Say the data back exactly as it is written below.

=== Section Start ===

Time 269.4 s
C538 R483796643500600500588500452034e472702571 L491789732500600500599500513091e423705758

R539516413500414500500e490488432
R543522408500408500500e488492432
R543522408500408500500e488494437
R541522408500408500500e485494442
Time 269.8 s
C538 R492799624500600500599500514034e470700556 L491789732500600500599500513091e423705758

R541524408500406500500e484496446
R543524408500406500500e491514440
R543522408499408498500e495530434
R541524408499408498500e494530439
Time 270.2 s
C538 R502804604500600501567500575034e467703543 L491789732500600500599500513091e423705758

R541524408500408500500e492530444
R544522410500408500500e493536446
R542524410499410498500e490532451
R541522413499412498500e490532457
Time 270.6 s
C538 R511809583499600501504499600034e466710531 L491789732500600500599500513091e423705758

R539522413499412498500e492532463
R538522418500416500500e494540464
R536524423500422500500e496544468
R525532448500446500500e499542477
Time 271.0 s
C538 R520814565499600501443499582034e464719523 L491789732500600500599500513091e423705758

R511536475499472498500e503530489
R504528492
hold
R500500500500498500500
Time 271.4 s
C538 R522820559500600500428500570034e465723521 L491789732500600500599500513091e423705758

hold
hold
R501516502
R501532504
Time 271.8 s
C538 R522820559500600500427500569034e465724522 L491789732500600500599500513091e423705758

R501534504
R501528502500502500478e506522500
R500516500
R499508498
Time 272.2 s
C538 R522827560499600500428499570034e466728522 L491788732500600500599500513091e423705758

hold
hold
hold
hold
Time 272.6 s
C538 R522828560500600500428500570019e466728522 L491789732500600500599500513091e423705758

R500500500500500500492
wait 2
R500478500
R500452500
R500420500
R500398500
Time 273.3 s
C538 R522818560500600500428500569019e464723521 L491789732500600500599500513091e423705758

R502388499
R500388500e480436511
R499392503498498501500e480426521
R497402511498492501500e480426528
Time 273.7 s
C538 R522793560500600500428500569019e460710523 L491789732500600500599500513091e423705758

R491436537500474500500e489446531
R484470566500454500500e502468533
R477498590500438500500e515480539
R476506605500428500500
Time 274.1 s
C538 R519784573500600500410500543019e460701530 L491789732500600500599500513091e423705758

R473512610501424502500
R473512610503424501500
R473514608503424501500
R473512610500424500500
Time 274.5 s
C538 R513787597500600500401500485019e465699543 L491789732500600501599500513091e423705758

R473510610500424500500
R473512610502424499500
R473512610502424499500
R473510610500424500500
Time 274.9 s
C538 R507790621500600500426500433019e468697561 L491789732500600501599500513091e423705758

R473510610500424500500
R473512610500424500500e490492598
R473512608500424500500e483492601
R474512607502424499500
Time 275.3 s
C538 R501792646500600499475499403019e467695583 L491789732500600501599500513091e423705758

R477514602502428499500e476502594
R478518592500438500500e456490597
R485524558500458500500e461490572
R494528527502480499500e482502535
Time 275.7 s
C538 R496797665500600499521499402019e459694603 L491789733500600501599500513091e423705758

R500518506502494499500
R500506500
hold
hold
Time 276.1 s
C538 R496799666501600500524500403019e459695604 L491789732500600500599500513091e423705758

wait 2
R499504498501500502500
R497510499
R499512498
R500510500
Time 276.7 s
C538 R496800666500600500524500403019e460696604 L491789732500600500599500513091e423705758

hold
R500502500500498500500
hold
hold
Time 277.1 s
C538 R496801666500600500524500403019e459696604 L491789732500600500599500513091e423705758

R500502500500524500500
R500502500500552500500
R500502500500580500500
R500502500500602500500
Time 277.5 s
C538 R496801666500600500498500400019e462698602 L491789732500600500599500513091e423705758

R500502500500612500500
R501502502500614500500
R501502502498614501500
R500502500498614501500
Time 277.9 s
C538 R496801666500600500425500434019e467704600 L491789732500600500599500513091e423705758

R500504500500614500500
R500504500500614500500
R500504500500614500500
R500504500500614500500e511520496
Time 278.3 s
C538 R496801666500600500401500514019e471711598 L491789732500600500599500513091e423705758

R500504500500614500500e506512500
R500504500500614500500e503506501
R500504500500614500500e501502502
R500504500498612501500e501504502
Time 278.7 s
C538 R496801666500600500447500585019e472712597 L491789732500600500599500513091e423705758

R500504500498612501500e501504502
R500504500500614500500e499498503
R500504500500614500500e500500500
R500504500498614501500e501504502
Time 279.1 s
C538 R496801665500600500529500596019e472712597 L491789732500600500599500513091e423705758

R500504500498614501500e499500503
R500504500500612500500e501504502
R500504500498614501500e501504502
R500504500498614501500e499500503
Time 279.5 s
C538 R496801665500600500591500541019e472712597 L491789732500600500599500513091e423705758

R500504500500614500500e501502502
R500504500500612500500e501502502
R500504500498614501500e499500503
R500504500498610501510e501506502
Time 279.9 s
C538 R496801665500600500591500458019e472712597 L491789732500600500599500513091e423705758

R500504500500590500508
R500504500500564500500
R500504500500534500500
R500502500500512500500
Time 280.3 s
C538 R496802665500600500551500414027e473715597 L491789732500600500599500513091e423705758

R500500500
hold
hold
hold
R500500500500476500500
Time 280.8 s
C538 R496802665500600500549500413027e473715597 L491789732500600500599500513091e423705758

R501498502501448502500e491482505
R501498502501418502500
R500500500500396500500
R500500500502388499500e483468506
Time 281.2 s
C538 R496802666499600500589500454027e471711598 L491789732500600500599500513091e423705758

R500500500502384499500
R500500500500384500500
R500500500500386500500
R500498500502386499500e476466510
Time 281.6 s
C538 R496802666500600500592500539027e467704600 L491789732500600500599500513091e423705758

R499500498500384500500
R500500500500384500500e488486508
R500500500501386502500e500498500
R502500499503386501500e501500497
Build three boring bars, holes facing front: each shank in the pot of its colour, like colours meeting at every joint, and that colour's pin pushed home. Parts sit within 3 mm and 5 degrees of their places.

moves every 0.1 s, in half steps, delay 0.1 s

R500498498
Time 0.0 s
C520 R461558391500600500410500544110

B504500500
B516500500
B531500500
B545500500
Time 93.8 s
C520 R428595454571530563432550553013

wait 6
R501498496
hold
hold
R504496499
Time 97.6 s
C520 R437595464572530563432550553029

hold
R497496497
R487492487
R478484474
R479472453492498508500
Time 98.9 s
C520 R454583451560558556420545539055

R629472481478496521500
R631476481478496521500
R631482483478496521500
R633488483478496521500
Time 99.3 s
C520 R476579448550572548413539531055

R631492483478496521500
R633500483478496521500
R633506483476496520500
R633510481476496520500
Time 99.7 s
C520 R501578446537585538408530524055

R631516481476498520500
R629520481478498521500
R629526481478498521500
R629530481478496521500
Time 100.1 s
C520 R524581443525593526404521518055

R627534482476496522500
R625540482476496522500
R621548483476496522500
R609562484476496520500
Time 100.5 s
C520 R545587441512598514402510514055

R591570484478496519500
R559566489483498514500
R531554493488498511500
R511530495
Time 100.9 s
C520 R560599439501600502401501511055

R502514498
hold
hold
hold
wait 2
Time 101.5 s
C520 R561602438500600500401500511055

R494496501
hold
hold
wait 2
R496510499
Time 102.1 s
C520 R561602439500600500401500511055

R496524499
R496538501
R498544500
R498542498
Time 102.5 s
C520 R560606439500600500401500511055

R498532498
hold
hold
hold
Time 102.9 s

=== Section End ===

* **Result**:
Time 269.4 s
C538 R483796643500600500588500452034e472702571 L491789732500600500599500513091e423705758

R539516413500414500500e490488432
R543522408500408500500e488492432
R543522408500408500500e488494437
R541522408500408500500e485494442
Time 269.8 s
C538 R492799624500600500599500514034e470700556 L491789732500600500599500513091e423705758

R541524408500406500500e484496446
R543524408500406500500e491514440
R543522408499408498500e495530434
R541524408499408498500e494530439
Time 270.2 s
C538 R502804604500600501567500575034e467703543 L491789732500600500599500513091e423705758

R541524408500408500500e492530444
R544522410500408500500e493536446
R542524410499410498500e490532451
R541522413499412498500e490532457
Time 270.6 s
C538 R511809583499600501504499600034e466710531 L491789732500600500599500513091e423705758

R539522413499412498500e492532463
R538522418500416500500e494540464
R536524423500422500500e496544468
R525532448500446500500e499542477
Time 271.0 s
C538 R520814565499600501443499582034e464719523 L491789732500600500599500513091e423705758

R511536475499472498500e503530489
R504528492
hold
R500500500500498500500
Time 271.4 s
C538 R522820559500600500428500570034e465723521 L491789732500600500599500513091e423705758

hold
hold
R501516502
R501532504
Time 271.8 s
C538 R522820559500600500427500569034e465724522 L491789732500600500599500513091e423705758

R501534504
R501528502500502500478e506522500
R500516500
R499508498
Time 272.2 s
C538 R522827560499600500428499570034e466728522 L491788732500600500599500513091e423705758

hold
hold
hold
hold
Time 272.6 s
C538 R522828560500600500428500570019e466728522 L491789732500600500599500513091e423705758

R500500500500500500492
wait 2
R500478500
R500452500
R500420500
R500398500
Time 273.3 s
C538 R522818560500600500428500569019e464723521 L491789732500600500599500513091e423705758

R502388499
R500388500e480436511
R499392503498498501500e480426521
R497402511498492501500e480426528
Time 273.7 s
C538 R522793560500600500428500569019e460710523 L491789732500600500599500513091e423705758

R491436537500474500500e489446531
R484470566500454500500e502468533
R477498590500438500500e515480539
R476506605500428500500
Time 274.1 s
C538 R519784573500600500410500543019e460701530 L491789732500600500599500513091e423705758

R473512610501424502500
R473512610503424501500
R473514608503424501500
R473512610500424500500
Time 274.5 s
C538 R513787597500600500401500485019e465699543 L491789732500600501599500513091e423705758

R473510610500424500500
R473512610502424499500
R473512610502424499500
R473510610500424500500
Time 274.9 s
C538 R507790621500600500426500433019e468697561 L491789732500600501599500513091e423705758

R473510610500424500500
R473512610500424500500e490492598
R473512608500424500500e483492601
R474512607502424499500
Time 275.3 s
C538 R501792646500600499475499403019e467695583 L491789732500600501599500513091e423705758

R477514602502428499500e476502594
R478518592500438500500e456490597
R485524558500458500500e461490572
R494528527502480499500e482502535
Time 275.7 s
C538 R496797665500600499521499402019e459694603 L491789733500600501599500513091e423705758

R500518506502494499500
R500506500
hold
hold
Time 276.1 s
C538 R496799666501600500524500403019e459695604 L491789732500600500599500513091e423705758

wait 2
R499504498501500502500
R497510499
R499512498
R500510500
Time 276.7 s
C538 R496800666500600500524500403019e460696604 L491789732500600500599500513091e423705758

hold
R500502500500498500500
hold
hold
Time 277.1 s
C538 R496801666500600500524500403019e459696604 L491789732500600500599500513091e423705758

R500502500500524500500
R500502500500552500500
R500502500500580500500
R500502500500602500500
Time 277.5 s
C538 R496801666500600500498500400019e462698602 L491789732500600500599500513091e423705758

R500502500500612500500
R501502502500614500500
R501502502498614501500
R500502500498614501500
Time 277.9 s
C538 R496801666500600500425500434019e467704600 L491789732500600500599500513091e423705758

R500504500500614500500
R500504500500614500500
R500504500500614500500
R500504500500614500500e511520496
Time 278.3 s
C538 R496801666500600500401500514019e471711598 L491789732500600500599500513091e423705758

R500504500500614500500e506512500
R500504500500614500500e503506501
R500504500500614500500e501502502
R500504500498612501500e501504502
Time 278.7 s
C538 R496801666500600500447500585019e472712597 L491789732500600500599500513091e423705758

R500504500498612501500e501504502
R500504500500614500500e499498503
R500504500500614500500e500500500
R500504500498614501500e501504502
Time 279.1 s
C538 R496801665500600500529500596019e472712597 L491789732500600500599500513091e423705758

R500504500498614501500e499500503
R500504500500612500500e501504502
R500504500498614501500e501504502
R500504500498614501500e499500503
Time 279.5 s
C538 R496801665500600500591500541019e472712597 L491789732500600500599500513091e423705758

R500504500500614500500e501502502
R500504500500612500500e501502502
R500504500498614501500e499500503
R500504500498610501510e501506502
Time 279.9 s
C538 R496801665500600500591500458019e472712597 L491789732500600500599500513091e423705758

R500504500500590500508
R500504500500564500500
R500504500500534500500
R500502500500512500500
Time 280.3 s
C538 R496802665500600500551500414027e473715597 L491789732500600500599500513091e423705758

R500500500
hold
hold
hold
R500500500500476500500
Time 280.8 s
C538 R496802665500600500549500413027e473715597 L491789732500600500599500513091e423705758

R501498502501448502500e491482505
R501498502501418502500
R500500500500396500500
R500500500502388499500e483468506
Time 281.2 s
C538 R496802666499600500589500454027e471711598 L491789732500600500599500513091e423705758

R500500500502384499500
R500500500500384500500
R500500500500386500500
R500498500502386499500e476466510
Time 281.6 s
C538 R496802666500600500592500539027e467704600 L491789732500600500599500513091e423705758

R499500498500384500500
R500500500500384500500e488486508
R500500500501386502500e500498500
R502500499503386501500e501500497
Build three boring bars, holes facing front: each shank in the pot of its colour, like colours meeting at every joint, and that colour's pin pushed home. Parts sit within 3 mm and 5 degrees of their places.

moves every 0.1 s, in half steps, delay 0.1 s

R500498498
Time 0.0 s
C520 R461558391500600500410500544110

B504500500
B516500500
B531500500
B545500500
Time 93.8 s
C520 R428595454571530563432550553013

wait 6
R501498496
hold
hold
R504496499
Time 97.6 s
C520 R437595464572530563432550553029

hold
R497496497
R487492487
R478484474
R479472453492498508500
Time 98.9 s
C520 R454583451560558556420545539055

R629472481478496521500
R631476481478496521500
R631482483478496521500
R633488483478496521500
Time 99.3 s
C520 R476579448550572548413539531055

R631492483478496521500
R633500483478496521500
R633506483476496520500
R633510481476496520500
Time 99.7 s
C520 R501578446537585538408530524055

R631516481476498520500
R629520481478498521500
R629526481478498521500
R629530481478496521500
Time 100.1 s
C520 R524581443525593526404521518055

R627534482476496522500
R625540482476496522500
R621548483476496522500
R609562484476496520500
Time 100.5 s
C520 R545587441512598514402510514055

R591570484478496519500
R559566489483498514500
R531554493488498511500
R511530495
Time 100.9 s
C520 R560599439501600502401501511055

R502514498
hold
hold
hold
wait 2
Time 101.5 s
C520 R561602438500600500401500511055

R494496501
hold
hold
wait 2
R496510499
Time 102.1 s
C520 R561602439500600500401500511055

R496524499
R496538501
R498544500
R498542498
Time 102.5 s
C520 R560606439500600500401500511055

R498532498
hold
hold
hold
Time 102.9 s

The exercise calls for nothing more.